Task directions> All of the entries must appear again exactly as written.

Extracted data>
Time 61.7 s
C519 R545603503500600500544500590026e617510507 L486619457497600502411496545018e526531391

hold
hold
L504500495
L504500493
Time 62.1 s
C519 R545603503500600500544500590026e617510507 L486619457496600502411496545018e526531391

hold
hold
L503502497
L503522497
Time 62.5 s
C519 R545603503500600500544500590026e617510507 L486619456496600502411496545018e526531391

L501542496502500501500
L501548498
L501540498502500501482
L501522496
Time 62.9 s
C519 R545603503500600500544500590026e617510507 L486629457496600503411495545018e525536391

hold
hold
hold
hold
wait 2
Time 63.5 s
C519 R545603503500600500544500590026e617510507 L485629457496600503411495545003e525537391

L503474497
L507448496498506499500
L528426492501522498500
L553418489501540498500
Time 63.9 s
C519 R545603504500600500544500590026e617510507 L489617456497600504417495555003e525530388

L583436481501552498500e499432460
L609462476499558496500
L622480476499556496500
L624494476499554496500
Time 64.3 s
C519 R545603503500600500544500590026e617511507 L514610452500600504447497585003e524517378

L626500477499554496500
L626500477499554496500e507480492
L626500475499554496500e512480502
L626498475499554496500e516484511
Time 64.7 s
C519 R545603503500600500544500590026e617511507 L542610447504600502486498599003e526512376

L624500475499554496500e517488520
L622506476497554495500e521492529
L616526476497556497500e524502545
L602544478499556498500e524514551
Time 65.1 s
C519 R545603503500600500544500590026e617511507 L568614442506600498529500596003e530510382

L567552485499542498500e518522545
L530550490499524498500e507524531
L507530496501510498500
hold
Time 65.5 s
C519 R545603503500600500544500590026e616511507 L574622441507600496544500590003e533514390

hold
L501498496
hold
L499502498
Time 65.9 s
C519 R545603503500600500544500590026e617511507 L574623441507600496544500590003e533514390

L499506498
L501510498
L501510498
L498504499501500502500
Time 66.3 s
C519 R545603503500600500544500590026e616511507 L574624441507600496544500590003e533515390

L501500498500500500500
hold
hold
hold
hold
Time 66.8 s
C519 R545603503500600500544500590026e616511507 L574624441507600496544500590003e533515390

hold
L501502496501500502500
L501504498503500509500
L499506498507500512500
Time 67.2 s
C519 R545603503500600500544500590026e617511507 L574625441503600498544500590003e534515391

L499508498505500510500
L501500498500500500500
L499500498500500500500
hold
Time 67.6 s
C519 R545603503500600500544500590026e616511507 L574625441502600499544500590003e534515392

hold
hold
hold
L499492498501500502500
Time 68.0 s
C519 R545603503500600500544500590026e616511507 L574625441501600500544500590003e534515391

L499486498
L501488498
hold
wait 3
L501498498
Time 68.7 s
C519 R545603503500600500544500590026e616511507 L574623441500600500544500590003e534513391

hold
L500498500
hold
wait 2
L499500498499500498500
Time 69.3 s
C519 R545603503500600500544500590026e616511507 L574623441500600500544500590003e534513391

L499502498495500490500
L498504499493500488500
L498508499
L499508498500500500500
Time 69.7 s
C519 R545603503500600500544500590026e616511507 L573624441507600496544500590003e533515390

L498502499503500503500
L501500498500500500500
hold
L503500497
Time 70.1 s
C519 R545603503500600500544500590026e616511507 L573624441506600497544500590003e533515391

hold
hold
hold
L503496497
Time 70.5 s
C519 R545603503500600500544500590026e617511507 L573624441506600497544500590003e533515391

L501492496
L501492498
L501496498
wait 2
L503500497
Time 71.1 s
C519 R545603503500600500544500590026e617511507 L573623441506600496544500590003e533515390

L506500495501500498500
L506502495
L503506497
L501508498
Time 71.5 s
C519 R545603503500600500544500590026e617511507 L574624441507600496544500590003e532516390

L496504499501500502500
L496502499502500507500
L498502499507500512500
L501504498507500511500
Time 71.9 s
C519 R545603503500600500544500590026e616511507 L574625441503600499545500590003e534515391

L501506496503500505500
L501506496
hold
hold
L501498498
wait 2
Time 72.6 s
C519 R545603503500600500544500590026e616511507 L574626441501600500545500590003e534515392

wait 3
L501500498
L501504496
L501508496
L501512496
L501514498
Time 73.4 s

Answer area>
Time 61.7 s
C519 R545603503500600500544500590026e617510507 L486619457497600502411496545018e526531391

hold
hold
L504500495
L504500493
Time 62.1 s
C519 R545603503500600500544500590026e617510507 L486619457496600502411496545018e526531391

hold
hold
L503502497
L503522497
Time 62.5 s
C519 R545603503500600500544500590026e617510507 L486619456496600502411496545018e526531391

L501542496502500501500
L501548498
L501540498502500501482
L501522496
Time 62.9 s
C519 R545603503500600500544500590026e617510507 L486629457496600503411495545018e525536391

hold
hold
hold
hold
wait 2
Time 63.5 s
C519 R545603503500600500544500590026e617510507 L485629457496600503411495545003e525537391

L503474497
L507448496498506499500
L528426492501522498500
L553418489501540498500
Time 63.9 s
C519 R545603504500600500544500590026e617510507 L489617456497600504417495555003e525530388

L583436481501552498500e499432460
L609462476499558496500
L622480476499556496500
L624494476499554496500
Time 64.3 s
C519 R545603503500600500544500590026e617511507 L514610452500600504447497585003e524517378

L626500477499554496500
L626500477499554496500e507480492
L626500475499554496500e512480502
L626498475499554496500e516484511
Time 64.7 s
C519 R545603503500600500544500590026e617511507 L542610447504600502486498599003e526512376

L624500475499554496500e517488520
L622506476497554495500e521492529
L616526476497556497500e524502545
L602544478499556498500e524514551
Time 65.1 s
C519 R545603503500600500544500590026e617511507 L568614442506600498529500596003e530510382

L567552485499542498500e518522545
L530550490499524498500e507524531
L507530496501510498500
hold
Time 65.5 s
C519 R545603503500600500544500590026e616511507 L574622441507600496544500590003e533514390

hold
L501498496
hold
L499502498
Time 65.9 s
C519 R545603503500600500544500590026e617511507 L574623441507600496544500590003e533514390

L499506498
L501510498
L501510498
L498504499501500502500
Time 66.3 s
C519 R545603503500600500544500590026e616511507 L574624441507600496544500590003e533515390

L501500498500500500500
hold
hold
hold
hold
Time 66.8 s
C519 R545603503500600500544500590026e616511507 L574624441507600496544500590003e533515390

hold
L501502496501500502500
L501504498503500509500
L499506498507500512500
Time 67.2 s
C519 R545603503500600500544500590026e617511507 L574625441503600498544500590003e534515391

L499508498505500510500
L501500498500500500500
L499500498500500500500
hold
Time 67.6 s
C519 R545603503500600500544500590026e616511507 L574625441502600499544500590003e534515392

hold
hold
hold
L499492498501500502500
Time 68.0 s
C519 R545603503500600500544500590026e616511507 L574625441501600500544500590003e534515391

L499486498
L501488498
hold
wait 3
L501498498
Time 68.7 s
C519 R545603503500600500544500590026e616511507 L574623441500600500544500590003e534513391

hold
L500498500
hold
wait 2
L499500498499500498500
Time 69.3 s
C519 R545603503500600500544500590026e616511507 L574623441500600500544500590003e534513391

L499502498495500490500
L498504499493500488500
L498508499
L499508498500500500500
Time 69.7 s
C519 R545603503500600500544500590026e616511507 L573624441507600496544500590003e533515390

L498502499503500503500
L501500498500500500500
hold
L503500497
Time 70.1 s
C519 R545603503500600500544500590026e616511507 L573624441506600497544500590003e533515391

hold
hold
hold
L503496497
Time 70.5 s
C519 R545603503500600500544500590026e617511507 L573624441506600497544500590003e533515391

L501492496
L501492498
L501496498
wait 2
L503500497
Time 71.1 s
C519 R545603503500600500544500590026e617511507 L573623441506600496544500590003e533515390

L506500495501500498500
L506502495
L503506497
L501508498
Time 71.5 s
C519 R545603503500600500544500590026e617511507 L574624441507600496544500590003e532516390

L496504499501500502500
L496502499502500507500
L498502499507500512500
L501504498507500511500
Time 71.9 s
C519 R545603503500600500544500590026e616511507 L574625441503600499545500590003e534515391

L501506496503500505500
L501506496
hold
hold
L501498498
wait 2
Time 72.6 s
C519 R545603503500600500544500590026e616511507 L574626441501600500545500590003e534515392

wait 3
L501500498
L501504496
L501508496
L501512496
L501514498
Time 73.4 s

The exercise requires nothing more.